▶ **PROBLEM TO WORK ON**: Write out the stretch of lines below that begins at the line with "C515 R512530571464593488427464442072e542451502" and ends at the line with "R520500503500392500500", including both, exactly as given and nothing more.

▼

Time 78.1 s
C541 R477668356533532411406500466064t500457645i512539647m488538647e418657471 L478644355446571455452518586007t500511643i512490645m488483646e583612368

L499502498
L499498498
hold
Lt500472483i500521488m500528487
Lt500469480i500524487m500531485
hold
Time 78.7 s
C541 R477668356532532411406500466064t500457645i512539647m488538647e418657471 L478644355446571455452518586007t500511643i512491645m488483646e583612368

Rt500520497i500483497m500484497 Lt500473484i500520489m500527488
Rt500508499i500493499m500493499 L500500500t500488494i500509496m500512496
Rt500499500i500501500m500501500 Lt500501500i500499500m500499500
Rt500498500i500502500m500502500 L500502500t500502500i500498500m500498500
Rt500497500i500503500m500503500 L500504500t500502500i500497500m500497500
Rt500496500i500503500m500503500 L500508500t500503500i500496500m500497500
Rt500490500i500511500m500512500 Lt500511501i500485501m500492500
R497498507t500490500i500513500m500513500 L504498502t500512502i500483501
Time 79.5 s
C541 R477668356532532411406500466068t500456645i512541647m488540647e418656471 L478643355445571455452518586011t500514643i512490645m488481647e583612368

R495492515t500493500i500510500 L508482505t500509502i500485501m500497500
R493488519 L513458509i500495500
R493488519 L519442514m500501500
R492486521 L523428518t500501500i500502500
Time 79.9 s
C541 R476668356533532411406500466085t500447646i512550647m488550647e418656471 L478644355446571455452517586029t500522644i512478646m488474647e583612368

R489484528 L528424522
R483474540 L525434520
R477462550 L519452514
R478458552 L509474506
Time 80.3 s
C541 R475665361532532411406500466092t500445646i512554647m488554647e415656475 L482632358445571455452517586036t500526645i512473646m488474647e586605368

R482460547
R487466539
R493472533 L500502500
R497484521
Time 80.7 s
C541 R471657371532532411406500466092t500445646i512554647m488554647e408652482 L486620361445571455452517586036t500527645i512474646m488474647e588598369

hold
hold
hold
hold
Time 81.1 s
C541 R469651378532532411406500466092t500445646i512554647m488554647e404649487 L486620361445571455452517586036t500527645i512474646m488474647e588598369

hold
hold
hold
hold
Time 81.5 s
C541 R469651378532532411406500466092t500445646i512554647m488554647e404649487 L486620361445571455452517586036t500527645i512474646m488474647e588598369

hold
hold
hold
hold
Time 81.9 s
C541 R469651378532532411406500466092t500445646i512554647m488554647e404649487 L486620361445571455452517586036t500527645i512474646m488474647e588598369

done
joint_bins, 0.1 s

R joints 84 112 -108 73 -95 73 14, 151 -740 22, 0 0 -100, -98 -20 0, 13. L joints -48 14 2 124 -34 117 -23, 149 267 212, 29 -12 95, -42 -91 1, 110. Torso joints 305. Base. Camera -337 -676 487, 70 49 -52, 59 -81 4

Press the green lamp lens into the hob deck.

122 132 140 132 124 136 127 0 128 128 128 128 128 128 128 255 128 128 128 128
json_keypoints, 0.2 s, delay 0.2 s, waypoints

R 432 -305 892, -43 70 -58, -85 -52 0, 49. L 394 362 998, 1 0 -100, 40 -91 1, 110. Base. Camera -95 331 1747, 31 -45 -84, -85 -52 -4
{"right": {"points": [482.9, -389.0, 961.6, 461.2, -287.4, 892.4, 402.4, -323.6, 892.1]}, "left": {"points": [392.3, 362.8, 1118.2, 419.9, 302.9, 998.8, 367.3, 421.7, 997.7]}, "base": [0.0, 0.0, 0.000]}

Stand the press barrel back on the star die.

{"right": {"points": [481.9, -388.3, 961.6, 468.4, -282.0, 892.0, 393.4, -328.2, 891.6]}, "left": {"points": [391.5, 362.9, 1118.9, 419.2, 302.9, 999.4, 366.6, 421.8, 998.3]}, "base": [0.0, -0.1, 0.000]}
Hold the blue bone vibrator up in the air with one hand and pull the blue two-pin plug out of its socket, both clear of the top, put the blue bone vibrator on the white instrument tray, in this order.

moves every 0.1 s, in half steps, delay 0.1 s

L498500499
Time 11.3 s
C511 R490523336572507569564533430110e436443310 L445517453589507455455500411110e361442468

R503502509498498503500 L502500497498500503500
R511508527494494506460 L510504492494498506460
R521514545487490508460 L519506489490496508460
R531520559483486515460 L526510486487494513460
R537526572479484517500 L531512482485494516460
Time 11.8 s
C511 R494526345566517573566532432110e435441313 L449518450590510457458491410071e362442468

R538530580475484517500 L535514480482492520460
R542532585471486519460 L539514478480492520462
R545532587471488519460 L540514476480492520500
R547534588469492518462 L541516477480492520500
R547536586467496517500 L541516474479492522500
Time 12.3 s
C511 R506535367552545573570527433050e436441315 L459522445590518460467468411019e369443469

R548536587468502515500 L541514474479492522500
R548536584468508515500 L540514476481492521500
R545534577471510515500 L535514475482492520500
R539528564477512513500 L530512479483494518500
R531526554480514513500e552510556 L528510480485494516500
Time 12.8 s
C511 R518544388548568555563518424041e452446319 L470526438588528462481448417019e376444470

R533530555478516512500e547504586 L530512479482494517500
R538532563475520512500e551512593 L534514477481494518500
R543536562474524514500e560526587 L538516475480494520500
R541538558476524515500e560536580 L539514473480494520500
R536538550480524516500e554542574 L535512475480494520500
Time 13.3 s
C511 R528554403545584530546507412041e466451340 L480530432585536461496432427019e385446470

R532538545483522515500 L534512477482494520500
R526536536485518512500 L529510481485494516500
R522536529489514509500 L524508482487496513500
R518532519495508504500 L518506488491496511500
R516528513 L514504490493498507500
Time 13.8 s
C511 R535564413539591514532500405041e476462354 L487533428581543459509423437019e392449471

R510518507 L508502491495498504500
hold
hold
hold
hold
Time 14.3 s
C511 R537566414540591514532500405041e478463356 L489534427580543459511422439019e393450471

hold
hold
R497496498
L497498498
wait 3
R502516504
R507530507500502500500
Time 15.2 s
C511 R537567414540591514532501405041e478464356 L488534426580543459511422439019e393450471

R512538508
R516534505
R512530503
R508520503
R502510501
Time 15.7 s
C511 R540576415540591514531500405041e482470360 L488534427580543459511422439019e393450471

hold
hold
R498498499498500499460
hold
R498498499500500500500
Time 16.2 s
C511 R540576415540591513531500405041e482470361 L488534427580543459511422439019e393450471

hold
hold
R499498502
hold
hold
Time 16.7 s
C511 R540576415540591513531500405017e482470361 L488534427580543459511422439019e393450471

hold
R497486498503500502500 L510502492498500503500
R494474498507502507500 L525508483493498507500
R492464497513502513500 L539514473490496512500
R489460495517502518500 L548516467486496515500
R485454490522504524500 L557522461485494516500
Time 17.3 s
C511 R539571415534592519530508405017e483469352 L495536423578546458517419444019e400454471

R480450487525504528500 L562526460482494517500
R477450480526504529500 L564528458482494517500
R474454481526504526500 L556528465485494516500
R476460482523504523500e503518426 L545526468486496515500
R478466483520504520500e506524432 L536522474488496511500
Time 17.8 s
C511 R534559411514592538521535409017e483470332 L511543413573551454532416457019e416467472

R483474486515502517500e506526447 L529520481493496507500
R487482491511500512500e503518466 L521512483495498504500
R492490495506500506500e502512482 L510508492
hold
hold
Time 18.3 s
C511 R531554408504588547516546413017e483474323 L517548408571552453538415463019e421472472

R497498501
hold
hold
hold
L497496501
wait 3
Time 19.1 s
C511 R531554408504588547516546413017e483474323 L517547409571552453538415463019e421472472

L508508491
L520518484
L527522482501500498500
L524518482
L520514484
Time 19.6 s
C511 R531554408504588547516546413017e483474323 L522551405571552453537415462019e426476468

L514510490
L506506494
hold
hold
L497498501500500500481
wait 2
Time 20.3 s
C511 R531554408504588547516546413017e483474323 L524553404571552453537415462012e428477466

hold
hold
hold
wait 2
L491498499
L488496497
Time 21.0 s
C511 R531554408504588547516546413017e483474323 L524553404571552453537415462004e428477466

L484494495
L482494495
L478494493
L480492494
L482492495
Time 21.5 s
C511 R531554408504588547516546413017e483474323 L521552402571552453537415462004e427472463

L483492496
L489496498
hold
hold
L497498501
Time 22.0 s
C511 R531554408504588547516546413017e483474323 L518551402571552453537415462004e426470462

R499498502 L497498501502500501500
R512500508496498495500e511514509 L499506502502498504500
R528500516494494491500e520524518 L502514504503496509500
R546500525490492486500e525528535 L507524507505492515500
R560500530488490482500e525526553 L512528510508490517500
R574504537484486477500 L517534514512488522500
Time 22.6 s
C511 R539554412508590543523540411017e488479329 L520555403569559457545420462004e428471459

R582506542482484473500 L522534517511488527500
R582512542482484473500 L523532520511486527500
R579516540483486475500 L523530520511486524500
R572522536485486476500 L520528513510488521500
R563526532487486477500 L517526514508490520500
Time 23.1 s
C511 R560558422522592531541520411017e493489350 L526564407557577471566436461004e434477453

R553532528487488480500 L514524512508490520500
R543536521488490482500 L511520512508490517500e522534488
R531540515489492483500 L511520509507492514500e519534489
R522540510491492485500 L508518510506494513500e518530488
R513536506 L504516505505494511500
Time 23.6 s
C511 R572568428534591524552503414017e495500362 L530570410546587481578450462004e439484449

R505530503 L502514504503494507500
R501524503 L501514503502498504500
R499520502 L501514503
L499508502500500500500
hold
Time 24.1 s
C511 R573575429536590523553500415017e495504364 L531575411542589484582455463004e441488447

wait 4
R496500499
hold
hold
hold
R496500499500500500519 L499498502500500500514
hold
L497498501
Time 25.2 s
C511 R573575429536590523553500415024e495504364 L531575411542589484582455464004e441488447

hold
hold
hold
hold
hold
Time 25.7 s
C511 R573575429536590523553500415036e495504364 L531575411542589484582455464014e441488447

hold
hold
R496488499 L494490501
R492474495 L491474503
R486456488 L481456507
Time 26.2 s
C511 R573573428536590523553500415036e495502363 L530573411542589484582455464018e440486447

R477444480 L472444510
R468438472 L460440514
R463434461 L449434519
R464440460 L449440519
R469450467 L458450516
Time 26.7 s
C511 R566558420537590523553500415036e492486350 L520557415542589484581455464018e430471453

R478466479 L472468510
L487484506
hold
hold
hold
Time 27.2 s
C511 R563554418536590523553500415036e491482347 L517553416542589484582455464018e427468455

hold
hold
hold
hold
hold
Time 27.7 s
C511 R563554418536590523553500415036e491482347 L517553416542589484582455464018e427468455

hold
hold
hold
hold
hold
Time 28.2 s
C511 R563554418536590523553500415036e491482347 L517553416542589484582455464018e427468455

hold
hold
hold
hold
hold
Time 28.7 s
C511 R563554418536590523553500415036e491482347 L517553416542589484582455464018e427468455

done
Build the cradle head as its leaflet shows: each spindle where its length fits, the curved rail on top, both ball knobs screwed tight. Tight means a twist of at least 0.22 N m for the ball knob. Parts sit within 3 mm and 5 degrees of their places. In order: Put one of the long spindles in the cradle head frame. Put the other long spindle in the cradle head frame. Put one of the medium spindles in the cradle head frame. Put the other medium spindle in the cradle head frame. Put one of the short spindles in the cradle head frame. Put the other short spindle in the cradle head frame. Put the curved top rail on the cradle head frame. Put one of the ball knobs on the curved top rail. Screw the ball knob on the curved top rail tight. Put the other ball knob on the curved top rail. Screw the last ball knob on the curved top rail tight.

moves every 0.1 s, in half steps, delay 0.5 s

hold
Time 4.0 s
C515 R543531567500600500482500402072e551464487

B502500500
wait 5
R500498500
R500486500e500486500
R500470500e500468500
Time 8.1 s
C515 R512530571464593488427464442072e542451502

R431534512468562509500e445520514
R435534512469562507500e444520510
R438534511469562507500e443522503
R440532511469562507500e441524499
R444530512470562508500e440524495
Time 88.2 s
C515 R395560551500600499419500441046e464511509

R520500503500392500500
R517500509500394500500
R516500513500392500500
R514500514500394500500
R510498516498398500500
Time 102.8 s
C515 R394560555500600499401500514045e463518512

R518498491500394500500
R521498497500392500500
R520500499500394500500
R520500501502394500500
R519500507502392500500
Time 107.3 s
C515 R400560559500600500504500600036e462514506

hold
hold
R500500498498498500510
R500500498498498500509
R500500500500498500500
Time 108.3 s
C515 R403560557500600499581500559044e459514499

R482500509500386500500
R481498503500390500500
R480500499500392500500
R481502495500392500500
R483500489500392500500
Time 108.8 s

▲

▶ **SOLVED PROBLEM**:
C515 R512530571464593488427464442072e542451502

R431534512468562509500e445520514
R435534512469562507500e444520510
R438534511469562507500e443522503
R440532511469562507500e441524499
R444530512470562508500e440524495
Time 88.2 s
C515 R395560551500600499419500441046e464511509

R520500503500392500500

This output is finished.